Капитан вышел, раздеваться ему не было нужды — одежду забрали, сидел в исподнем, обложившись оружием со всех сторон. Алексей подошел к столу — в большом резном ковше литра на полтора размером был квас, но пить его не стал — в бане этим пенным напитком залил желудок. Налил взвара — чуть теплый, приятный, отдает ягодами и медом.

— Надо же, нашелся медок, а то так жалостливо рассказывал о всеобщей бедности, — усмехнулся Алексей. — Крестьянская психология такова — ничего не отдавать даром, а потому рассказывать о бедности и обо всех казнях египетских, включая четырех всадниках Апокалипсиса.

Уселся на топчан, прикидывая варианты дальнейших действий. Их было несколько, но все сводились к одному — договориться с «папенькой» не удастся ни по одному вопросу. Если эту деревеньку считать зажиточной и даже богатой, как проговорился староста, то, что же тогда бедность в нынешнем понимании.

«Петр насаждает крепостное право повсеместно. Пройдет полсотни лет и крестьянами начнут повсеместно торговать как оптом, так и в розницу, такие как Салтычиха станут правилом, а не исключением из оных. Дворянству сейчас нужны деньги — знакомство с западной культурой дороговато для них выходит. Вот и выжимают из народа «бабки» как могут.

Однако процесс в самом начале, может быть мне стоит его остановить? Нет, не культуру — хотя воспринимать ее полностью опасно, а закрепощение. Вроде исторически обусловленный процесс, но который превратит страну в типичное рабовладельческое государство. А ведь это тормоз для развития страны, как в школьных учебниках писали — капиталистические отношения искусственно тормозятся.

Конечно, власть буржуинов не мед, но ведь можно какие-то социальные гарантии дать. Право на образование и лечение, рабочее законодательство тоже — с пенсионными кассами.

Не получится сразу — для таких реформ слой образованных людей должен появиться, а это долгий процесс, на пару десятилетий. Не стоит сейчас о таком думать, когда на кону собственная жизнь. Так что на повестке дня всего один вопрос — о власти!»

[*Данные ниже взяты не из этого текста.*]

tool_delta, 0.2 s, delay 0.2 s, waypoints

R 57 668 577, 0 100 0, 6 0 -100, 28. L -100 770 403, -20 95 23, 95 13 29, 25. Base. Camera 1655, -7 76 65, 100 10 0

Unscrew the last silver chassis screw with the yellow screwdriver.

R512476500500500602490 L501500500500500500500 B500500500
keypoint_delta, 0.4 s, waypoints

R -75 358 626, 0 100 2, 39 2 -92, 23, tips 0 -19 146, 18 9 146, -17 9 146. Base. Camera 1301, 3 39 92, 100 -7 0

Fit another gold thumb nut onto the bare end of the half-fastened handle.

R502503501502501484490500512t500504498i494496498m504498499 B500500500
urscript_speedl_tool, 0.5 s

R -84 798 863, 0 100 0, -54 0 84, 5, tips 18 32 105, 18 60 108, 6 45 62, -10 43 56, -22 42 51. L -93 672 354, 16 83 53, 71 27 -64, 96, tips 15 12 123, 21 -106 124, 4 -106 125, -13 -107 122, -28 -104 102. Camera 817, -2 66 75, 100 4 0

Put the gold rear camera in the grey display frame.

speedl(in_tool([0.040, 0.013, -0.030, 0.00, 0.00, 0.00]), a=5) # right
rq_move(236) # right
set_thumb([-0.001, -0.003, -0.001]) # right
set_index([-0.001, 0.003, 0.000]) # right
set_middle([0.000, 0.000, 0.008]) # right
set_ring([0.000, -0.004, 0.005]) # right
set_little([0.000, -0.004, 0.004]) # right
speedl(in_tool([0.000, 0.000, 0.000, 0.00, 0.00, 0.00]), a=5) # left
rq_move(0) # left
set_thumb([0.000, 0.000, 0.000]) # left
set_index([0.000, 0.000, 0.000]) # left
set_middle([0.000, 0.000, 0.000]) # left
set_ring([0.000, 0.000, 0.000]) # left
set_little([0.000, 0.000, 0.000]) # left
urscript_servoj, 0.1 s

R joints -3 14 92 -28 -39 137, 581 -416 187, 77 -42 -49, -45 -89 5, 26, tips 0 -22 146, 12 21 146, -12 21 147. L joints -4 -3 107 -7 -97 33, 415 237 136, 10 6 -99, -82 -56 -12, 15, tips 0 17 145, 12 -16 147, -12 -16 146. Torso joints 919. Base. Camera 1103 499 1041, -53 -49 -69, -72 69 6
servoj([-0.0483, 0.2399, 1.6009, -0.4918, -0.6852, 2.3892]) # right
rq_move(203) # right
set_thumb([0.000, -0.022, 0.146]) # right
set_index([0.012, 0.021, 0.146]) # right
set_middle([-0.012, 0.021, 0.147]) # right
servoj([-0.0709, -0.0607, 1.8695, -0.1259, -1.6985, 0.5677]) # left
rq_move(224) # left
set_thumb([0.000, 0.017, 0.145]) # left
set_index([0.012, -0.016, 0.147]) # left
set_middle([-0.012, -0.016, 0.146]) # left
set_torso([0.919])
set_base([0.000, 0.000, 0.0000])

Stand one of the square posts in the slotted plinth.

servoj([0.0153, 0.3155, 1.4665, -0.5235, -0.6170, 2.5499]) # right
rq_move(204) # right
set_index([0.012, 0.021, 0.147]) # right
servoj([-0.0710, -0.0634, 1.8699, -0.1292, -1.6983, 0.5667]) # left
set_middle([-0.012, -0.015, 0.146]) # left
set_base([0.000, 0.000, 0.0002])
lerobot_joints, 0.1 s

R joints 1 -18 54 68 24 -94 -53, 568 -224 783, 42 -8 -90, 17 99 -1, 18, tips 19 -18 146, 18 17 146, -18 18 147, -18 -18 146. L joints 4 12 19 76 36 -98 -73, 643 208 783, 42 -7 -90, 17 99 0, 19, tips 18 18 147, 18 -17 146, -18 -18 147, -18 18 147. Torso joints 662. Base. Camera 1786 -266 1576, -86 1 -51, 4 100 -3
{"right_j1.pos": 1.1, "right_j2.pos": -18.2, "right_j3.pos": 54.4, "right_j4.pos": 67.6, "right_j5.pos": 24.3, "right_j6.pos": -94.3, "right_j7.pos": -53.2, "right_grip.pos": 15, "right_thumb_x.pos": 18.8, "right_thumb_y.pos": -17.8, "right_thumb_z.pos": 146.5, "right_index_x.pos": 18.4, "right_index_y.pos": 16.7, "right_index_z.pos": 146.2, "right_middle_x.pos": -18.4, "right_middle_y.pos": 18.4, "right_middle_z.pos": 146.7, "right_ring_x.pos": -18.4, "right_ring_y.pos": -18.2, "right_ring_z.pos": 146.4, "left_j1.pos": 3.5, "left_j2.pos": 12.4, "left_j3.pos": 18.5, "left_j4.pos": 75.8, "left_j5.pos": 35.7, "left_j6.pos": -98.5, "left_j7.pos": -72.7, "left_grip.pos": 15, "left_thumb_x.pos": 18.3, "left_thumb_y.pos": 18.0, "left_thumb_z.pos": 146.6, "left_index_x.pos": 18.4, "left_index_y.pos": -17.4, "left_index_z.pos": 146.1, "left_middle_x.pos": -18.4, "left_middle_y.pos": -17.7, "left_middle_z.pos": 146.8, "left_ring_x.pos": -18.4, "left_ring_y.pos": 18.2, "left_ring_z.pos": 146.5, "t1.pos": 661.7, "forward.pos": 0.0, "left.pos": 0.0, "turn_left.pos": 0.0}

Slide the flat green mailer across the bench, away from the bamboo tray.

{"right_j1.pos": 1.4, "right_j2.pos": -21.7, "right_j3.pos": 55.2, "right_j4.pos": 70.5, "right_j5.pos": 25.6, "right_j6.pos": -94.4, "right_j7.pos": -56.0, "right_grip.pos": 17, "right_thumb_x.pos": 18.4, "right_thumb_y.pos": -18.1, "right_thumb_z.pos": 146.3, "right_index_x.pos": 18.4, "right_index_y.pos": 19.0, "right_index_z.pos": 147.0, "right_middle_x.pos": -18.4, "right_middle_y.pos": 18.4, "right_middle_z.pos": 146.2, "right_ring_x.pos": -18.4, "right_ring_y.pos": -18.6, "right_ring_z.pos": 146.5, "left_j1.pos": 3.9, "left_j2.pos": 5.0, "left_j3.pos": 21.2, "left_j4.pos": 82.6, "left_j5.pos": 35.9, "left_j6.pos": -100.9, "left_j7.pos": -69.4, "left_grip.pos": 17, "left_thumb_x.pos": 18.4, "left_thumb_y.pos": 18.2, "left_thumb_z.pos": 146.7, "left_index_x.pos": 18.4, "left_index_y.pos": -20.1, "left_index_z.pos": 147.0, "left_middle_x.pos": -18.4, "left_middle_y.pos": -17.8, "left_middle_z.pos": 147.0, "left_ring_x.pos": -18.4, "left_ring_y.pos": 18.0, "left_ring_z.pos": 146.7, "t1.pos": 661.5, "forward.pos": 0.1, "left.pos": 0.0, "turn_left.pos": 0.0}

Алексей отпил взвара из чашки, и принялся размышлять над ситуацией, поглаживая эфес шпаги.

«По уму делать нужно такие вещи. Бунты царская власть наловчилась подавлять быстро и эффективно — Астрахань взять или выступление атамана Кондрата Булавина. Стихийные бунты, что сотворили Емельян Пугачев или Степан Разин, приняли форму классической крестьянской войны, что была хоть с трудом, но подавлена правящим классом.